Forum: Ruby on Rails apache-based passwd authentication of RoR app dir?

Announcement (2017-05-07): www.ruby-forum.com is now read-only since I unfortunately do not have the time to support and maintain the forum any more. Please see rubyonrails.org/community and ruby-lang.org/en/community for other Rails- und Ruby-related community platforms.
Darek K. (Guest)
on 2005-11-18 08:04
Hello,

I would like to be able to use existing entries from /etc/passwd file to
authenticate users before they can access RoR application, run behind
apache on
Debian Linux.

Few quections:
1) did anybody used
AuthUserFile /etc/apache/my_converted_passwd_file

in /etc/apache/httpd.conf
to do this?

2) assuming this works as it should, haw should I get username
information
In python/cgi module  that would be os.environ.get('REMOTE_USER')

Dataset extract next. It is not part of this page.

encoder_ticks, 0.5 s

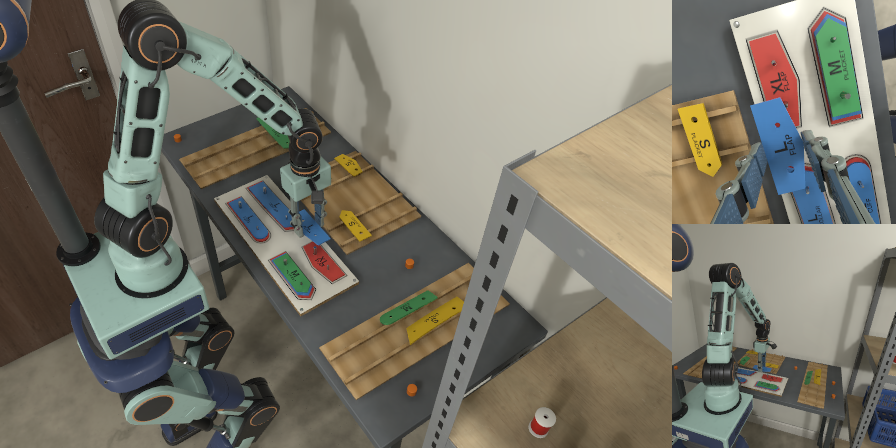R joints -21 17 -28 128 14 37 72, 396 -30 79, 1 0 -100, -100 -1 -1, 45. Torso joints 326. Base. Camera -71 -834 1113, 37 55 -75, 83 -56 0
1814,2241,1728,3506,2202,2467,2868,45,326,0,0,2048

3) where is the proper place in RoR application directory tree to code
it (== get username, UID, GID, group_name and then display on the top
of the each accessed page:
User X, group Y, access priviledge regular/superuser

Sorry for rather naive questions but I am just starting with RoR.
Thanks a lot for your help.

Darek
andy (Guest)
on 2005-11-18 10:09
(Received via mailing list)
> I would like to be able to use existing entries from /etc/passwd file to
> authenticate users before they can access RoR application, run behind
> apache on
> Debian Linux.

As a rule of thumb, I'd say this is a bad idea, as a malicious party
could use your rails login system to brute force your user's passwords.
While this could be done with any application, putting your actual UNIX
login passwords on the front line is probably a bad idea.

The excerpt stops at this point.